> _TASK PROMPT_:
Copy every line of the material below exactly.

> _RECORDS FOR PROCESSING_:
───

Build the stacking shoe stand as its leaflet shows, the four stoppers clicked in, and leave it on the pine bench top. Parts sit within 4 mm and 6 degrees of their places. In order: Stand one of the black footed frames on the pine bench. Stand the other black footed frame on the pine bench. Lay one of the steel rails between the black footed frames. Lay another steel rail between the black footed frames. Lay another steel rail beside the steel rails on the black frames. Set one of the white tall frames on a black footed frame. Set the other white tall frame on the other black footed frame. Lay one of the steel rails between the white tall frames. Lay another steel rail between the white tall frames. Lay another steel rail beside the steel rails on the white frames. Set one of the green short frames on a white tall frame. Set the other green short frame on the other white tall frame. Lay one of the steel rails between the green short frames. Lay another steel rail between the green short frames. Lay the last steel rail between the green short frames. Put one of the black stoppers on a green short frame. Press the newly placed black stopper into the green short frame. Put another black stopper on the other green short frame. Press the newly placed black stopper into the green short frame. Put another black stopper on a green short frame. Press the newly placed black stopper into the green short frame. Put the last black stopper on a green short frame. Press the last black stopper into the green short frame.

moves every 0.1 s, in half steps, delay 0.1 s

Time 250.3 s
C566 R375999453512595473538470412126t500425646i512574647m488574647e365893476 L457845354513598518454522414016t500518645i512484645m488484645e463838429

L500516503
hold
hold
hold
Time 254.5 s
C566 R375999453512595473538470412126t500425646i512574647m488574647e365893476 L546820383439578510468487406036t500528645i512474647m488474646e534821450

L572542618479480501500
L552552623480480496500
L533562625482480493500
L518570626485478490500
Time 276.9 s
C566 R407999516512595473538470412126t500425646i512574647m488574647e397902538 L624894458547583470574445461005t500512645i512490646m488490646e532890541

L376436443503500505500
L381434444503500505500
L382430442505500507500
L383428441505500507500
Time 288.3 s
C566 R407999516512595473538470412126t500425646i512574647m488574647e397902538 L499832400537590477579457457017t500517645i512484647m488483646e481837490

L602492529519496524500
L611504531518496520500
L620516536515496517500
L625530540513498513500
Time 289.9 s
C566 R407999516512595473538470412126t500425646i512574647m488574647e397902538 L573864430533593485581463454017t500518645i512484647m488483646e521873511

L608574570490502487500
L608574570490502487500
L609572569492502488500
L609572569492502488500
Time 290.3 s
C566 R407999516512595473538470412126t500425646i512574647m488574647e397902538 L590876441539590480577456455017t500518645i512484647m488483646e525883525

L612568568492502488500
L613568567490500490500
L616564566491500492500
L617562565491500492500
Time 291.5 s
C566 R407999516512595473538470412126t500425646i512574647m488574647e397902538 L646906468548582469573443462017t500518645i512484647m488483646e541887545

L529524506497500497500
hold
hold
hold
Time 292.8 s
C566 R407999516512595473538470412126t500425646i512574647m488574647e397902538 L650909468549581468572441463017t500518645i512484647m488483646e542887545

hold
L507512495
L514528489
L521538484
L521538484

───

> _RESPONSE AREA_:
Build the stacking shoe stand as its leaflet shows, the four stoppers clicked in, and leave it on the pine bench top. Parts sit within 4 mm and 6 degrees of their places. In order: Stand one of the black footed frames on the pine bench. Stand the other black footed frame on the pine bench. Lay one of the steel rails between the black footed frames. Lay another steel rail between the black footed frames. Lay another steel rail beside the steel rails on the black frames. Set one of the white tall frames on a black footed frame. Set the other white tall frame on the other black footed frame. Lay one of the steel rails between the white tall frames. Lay another steel rail between the white tall frames. Lay another steel rail beside the steel rails on the white frames. Set one of the green short frames on a white tall frame. Set the other green short frame on the other white tall frame. Lay one of the steel rails between the green short frames. Lay another steel rail between the green short frames. Lay the last steel rail between the green short frames. Put one of the black stoppers on a green short frame. Press the newly placed black stopper into the green short frame. Put another black stopper on the other green short frame. Press the newly placed black stopper into the green short frame. Put another black stopper on a green short frame. Press the newly placed black stopper into the green short frame. Put the last black stopper on a green short frame. Press the last black stopper into the green short frame.

moves every 0.1 s, in half steps, delay 0.1 s

Time 250.3 s
C566 R375999453512595473538470412126t500425646i512574647m488574647e365893476 L457845354513598518454522414016t500518645i512484645m488484645e463838429

L500516503
hold
hold
hold
Time 254.5 s
C566 R375999453512595473538470412126t500425646i512574647m488574647e365893476 L546820383439578510468487406036t500528645i512474647m488474646e534821450

L572542618479480501500
L552552623480480496500
L533562625482480493500
L518570626485478490500
Time 276.9 s
C566 R407999516512595473538470412126t500425646i512574647m488574647e397902538 L624894458547583470574445461005t500512645i512490646m488490646e532890541

L376436443503500505500
L381434444503500505500
L382430442505500507500
L383428441505500507500
Time 288.3 s
C566 R407999516512595473538470412126t500425646i512574647m488574647e397902538 L499832400537590477579457457017t500517645i512484647m488483646e481837490

L602492529519496524500
L611504531518496520500
L620516536515496517500
L625530540513498513500
Time 289.9 s
C566 R407999516512595473538470412126t500425646i512574647m488574647e397902538 L573864430533593485581463454017t500518645i512484647m488483646e521873511

L608574570490502487500
L608574570490502487500
L609572569492502488500
L609572569492502488500
Time 290.3 s
C566 R407999516512595473538470412126t500425646i512574647m488574647e397902538 L590876441539590480577456455017t500518645i512484647m488483646e525883525

L612568568492502488500
L613568567490500490500
L616564566491500492500
L617562565491500492500
Time 291.5 s
C566 R407999516512595473538470412126t500425646i512574647m488574647e397902538 L646906468548582469573443462017t500518645i512484647m488483646e541887545

L529524506497500497500
hold
hold
hold
Time 292.8 s
C566 R407999516512595473538470412126t500425646i512574647m488574647e397902538 L650909468549581468572441463017t500518645i512484647m488483646e542887545

hold
L507512495
L514528489
L521538484
L521538484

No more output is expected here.